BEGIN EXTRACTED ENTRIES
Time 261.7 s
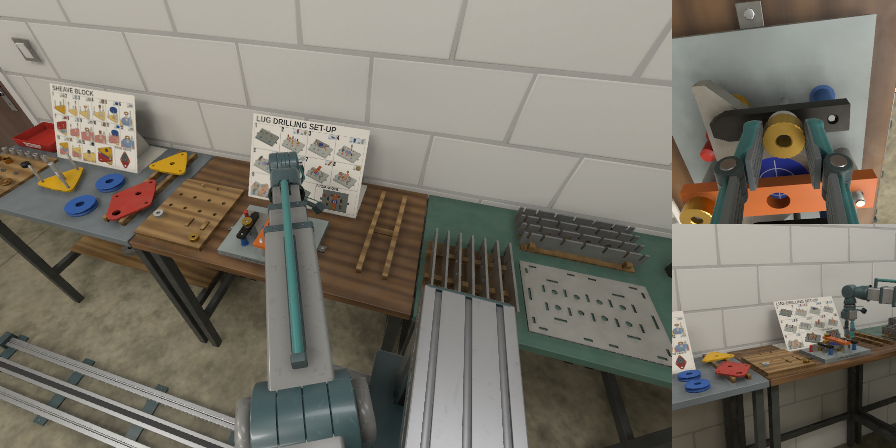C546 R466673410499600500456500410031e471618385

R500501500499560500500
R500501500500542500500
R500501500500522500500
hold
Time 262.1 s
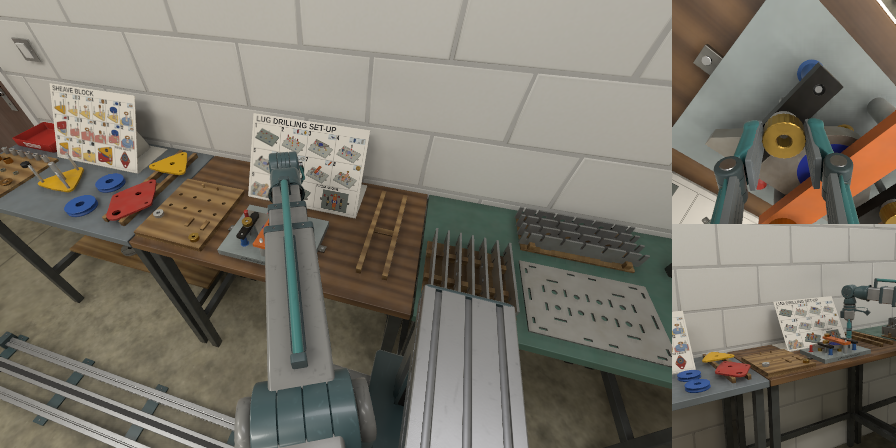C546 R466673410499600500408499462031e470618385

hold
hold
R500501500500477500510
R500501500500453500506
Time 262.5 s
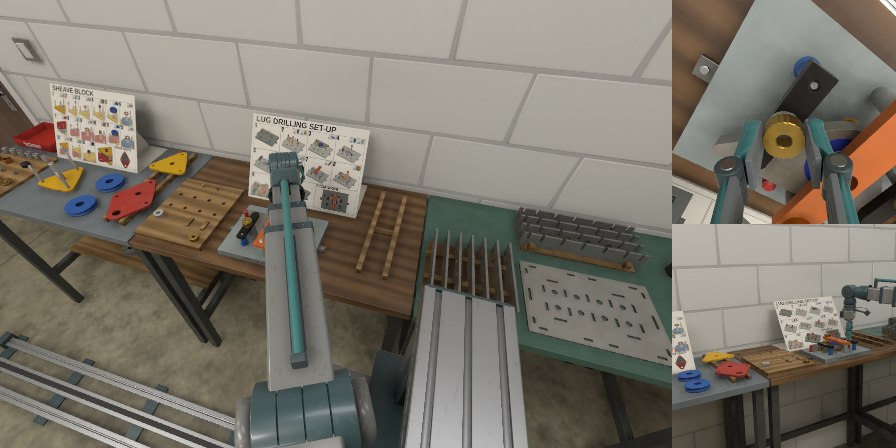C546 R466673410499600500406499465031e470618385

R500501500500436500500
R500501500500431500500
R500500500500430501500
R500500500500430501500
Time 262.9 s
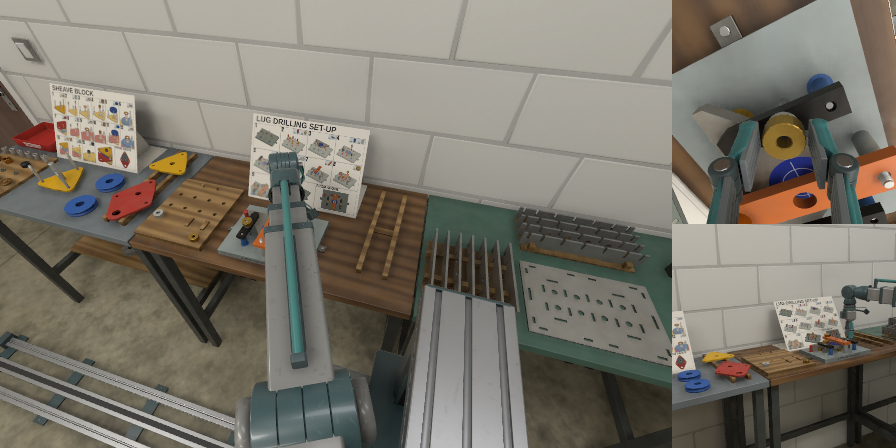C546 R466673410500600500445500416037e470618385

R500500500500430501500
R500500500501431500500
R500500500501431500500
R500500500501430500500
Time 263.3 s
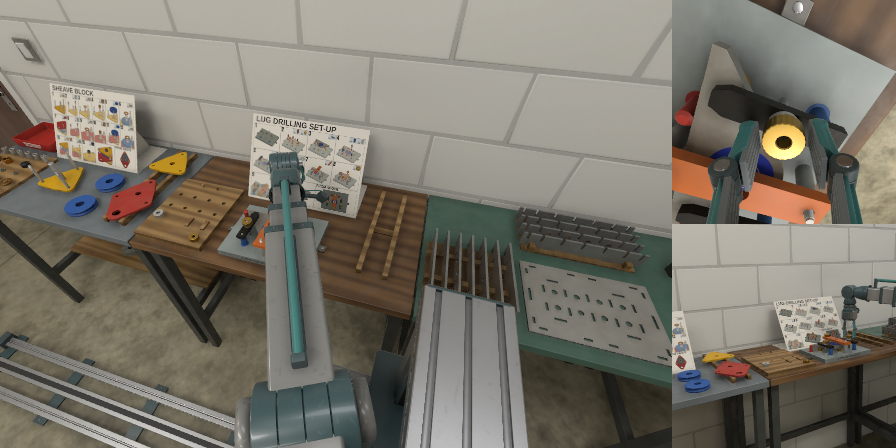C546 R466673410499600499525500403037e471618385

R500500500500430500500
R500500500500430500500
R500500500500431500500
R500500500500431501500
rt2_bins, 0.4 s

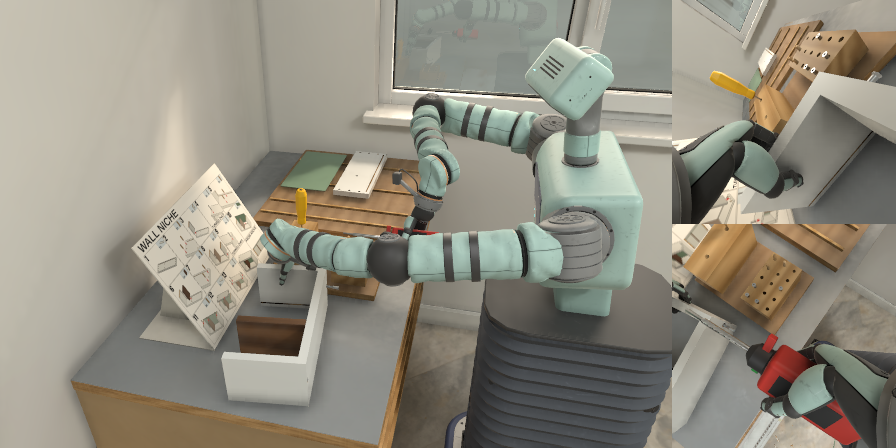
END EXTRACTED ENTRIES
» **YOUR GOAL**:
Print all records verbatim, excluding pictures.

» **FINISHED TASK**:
Time 261.7 s
C546 R466673410499600500456500410031e471618385

R500501500499560500500
R500501500500542500500
R500501500500522500500
hold
Time 262.1 s
C546 R466673410499600500408499462031e470618385

hold
hold
R500501500500477500510
R500501500500453500506
Time 262.5 s
C546 R466673410499600500406499465031e470618385

R500501500500436500500
R500501500500431500500
R500500500500430501500
R500500500500430501500
Time 262.9 s
C546 R466673410500600500445500416037e470618385

R500500500500430501500
R500500500501431500500
R500500500501431500500
R500500500501430500500
Time 263.3 s
C546 R466673410499600499525500403037e471618385

R500500500500430500500
R500500500500430500500
R500500500500431500500
R500500500500431501500
rt2_bins, 0.4 s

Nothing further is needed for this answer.